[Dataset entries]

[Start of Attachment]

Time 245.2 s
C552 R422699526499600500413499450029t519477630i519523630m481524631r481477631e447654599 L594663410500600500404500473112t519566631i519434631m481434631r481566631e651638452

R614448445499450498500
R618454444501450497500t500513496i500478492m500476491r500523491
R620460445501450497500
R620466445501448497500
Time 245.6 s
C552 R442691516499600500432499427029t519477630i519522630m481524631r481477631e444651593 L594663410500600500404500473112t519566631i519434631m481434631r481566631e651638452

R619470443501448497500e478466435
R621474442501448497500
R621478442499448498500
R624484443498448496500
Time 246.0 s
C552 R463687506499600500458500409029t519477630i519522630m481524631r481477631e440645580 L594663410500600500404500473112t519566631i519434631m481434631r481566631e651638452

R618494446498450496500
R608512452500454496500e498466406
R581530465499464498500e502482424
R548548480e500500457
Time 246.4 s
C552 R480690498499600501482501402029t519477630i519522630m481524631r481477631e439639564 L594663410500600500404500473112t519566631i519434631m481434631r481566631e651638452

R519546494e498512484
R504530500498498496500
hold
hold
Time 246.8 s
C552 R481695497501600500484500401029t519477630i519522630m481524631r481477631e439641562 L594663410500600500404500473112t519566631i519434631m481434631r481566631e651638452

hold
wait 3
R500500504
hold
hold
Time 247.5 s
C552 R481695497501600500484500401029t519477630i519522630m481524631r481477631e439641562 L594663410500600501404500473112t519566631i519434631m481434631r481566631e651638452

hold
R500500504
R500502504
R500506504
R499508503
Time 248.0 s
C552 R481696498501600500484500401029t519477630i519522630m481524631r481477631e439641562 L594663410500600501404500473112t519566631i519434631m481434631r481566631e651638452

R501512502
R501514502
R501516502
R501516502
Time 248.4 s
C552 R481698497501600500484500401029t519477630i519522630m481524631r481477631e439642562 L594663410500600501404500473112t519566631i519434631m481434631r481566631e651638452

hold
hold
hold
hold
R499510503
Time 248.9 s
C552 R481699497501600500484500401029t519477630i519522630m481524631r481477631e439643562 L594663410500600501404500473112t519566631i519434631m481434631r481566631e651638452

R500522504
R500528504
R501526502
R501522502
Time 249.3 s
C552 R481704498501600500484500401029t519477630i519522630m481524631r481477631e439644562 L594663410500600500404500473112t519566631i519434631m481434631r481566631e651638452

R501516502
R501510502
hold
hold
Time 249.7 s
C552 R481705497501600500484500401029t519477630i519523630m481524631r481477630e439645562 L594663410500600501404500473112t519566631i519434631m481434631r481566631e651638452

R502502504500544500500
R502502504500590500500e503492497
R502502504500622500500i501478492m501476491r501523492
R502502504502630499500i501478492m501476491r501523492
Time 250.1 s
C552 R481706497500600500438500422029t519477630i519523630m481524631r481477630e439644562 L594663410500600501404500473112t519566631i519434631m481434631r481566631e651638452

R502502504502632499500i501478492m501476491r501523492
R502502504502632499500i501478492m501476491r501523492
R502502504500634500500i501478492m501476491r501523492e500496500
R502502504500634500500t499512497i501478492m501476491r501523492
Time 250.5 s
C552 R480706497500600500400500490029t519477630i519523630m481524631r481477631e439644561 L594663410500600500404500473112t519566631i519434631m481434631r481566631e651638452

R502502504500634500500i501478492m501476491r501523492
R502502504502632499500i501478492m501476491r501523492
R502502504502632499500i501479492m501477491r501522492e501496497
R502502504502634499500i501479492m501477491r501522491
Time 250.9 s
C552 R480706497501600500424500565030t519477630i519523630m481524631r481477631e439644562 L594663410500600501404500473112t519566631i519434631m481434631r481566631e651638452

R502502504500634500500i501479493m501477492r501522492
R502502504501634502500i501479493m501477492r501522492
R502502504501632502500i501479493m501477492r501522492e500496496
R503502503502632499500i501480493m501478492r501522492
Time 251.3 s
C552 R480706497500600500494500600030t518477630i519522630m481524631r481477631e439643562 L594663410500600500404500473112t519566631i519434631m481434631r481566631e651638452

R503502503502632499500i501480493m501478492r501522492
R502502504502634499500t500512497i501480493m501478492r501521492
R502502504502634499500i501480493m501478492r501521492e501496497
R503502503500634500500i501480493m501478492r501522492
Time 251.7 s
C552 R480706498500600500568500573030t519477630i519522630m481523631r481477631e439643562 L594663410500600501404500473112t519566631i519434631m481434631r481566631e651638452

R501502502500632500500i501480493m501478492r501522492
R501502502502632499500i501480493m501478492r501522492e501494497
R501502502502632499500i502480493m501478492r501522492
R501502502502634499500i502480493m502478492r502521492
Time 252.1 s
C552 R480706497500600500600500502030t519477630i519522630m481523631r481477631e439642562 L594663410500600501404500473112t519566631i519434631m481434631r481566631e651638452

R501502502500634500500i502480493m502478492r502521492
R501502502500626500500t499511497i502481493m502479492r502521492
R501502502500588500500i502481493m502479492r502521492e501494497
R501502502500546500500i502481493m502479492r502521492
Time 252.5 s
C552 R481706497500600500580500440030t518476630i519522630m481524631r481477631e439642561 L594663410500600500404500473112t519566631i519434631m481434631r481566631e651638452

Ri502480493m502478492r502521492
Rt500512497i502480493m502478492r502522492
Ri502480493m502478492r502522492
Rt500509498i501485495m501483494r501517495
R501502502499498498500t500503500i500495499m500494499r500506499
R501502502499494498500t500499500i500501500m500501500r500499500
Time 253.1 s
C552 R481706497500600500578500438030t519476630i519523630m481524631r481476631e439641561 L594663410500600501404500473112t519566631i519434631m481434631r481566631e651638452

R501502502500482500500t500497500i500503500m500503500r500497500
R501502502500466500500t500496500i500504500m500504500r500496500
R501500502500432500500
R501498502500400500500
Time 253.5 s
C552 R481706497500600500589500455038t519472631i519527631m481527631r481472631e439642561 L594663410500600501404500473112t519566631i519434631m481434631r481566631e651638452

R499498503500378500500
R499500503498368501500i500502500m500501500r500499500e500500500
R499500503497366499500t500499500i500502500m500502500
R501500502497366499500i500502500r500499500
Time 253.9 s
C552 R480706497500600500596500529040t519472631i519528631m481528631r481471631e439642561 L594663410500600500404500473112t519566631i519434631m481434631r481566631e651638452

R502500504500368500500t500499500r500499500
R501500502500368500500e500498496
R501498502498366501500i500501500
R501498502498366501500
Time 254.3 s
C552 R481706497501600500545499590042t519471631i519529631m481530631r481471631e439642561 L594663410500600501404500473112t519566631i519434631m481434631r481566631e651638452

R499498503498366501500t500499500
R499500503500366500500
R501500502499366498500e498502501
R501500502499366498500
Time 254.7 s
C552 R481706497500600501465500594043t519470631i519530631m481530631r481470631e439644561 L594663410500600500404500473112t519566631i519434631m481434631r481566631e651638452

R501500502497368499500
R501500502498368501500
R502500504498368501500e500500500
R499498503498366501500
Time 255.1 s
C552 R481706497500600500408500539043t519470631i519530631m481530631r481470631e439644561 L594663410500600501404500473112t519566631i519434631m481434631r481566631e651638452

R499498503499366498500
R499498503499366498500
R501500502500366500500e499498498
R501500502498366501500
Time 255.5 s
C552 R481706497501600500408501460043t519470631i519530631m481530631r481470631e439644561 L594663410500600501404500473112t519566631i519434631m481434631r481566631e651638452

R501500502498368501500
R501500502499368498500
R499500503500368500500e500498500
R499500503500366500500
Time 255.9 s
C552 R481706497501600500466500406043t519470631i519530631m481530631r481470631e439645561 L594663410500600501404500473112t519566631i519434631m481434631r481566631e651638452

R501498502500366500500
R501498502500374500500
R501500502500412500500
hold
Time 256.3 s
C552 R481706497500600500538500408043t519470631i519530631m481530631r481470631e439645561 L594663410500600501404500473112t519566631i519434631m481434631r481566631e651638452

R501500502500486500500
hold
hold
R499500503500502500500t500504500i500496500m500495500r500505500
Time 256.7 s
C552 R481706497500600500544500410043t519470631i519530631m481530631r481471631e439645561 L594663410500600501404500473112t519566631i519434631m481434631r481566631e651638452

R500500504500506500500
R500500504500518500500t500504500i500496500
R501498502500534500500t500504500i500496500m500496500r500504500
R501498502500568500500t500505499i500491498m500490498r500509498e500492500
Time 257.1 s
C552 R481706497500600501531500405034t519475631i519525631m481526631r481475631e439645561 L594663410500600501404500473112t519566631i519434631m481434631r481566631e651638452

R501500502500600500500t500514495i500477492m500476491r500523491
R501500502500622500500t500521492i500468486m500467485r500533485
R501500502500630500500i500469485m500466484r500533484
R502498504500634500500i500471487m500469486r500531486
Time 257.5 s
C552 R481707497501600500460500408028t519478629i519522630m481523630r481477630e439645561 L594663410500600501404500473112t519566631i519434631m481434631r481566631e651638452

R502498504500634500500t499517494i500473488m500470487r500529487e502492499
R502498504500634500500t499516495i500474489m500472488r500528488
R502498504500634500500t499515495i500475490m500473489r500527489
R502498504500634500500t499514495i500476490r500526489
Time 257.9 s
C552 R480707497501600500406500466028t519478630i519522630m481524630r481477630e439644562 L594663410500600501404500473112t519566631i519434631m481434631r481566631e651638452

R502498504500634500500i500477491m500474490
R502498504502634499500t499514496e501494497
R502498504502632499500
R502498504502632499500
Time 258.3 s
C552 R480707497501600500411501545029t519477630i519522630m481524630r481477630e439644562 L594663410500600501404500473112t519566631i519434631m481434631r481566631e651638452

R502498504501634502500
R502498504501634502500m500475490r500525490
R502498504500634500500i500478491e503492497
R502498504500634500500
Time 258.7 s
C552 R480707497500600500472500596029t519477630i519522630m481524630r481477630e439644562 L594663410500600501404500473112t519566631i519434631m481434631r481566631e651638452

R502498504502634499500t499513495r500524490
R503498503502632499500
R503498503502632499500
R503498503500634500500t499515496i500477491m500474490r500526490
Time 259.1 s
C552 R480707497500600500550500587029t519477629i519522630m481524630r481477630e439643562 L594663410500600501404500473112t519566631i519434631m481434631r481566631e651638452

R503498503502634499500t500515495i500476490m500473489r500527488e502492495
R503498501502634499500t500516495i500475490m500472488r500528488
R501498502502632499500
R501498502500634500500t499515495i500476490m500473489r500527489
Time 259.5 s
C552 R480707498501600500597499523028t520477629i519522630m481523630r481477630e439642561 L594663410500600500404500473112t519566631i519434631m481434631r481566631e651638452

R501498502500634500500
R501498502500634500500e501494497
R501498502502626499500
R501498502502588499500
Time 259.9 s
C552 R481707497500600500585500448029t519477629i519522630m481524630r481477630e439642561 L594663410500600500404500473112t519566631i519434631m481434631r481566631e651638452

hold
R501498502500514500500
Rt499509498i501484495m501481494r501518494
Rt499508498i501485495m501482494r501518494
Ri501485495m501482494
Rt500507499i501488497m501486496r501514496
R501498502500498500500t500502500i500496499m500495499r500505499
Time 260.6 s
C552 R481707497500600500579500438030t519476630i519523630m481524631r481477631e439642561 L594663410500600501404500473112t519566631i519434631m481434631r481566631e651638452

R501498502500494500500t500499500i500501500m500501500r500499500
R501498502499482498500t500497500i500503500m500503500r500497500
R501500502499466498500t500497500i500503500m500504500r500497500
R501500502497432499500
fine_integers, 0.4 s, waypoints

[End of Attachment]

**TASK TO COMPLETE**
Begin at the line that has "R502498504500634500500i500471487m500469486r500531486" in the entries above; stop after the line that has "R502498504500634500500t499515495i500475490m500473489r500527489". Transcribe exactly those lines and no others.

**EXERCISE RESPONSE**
R502498504500634500500i500471487m500469486r500531486
Time 257.5 s
C552 R481707497501600500460500408028t519478629i519522630m481523630r481477630e439645561 L594663410500600501404500473112t519566631i519434631m481434631r481566631e651638452

R502498504500634500500t499517494i500473488m500470487r500529487e502492499
R502498504500634500500t499516495i500474489m500472488r500528488
R502498504500634500500t499515495i500475490m500473489r500527489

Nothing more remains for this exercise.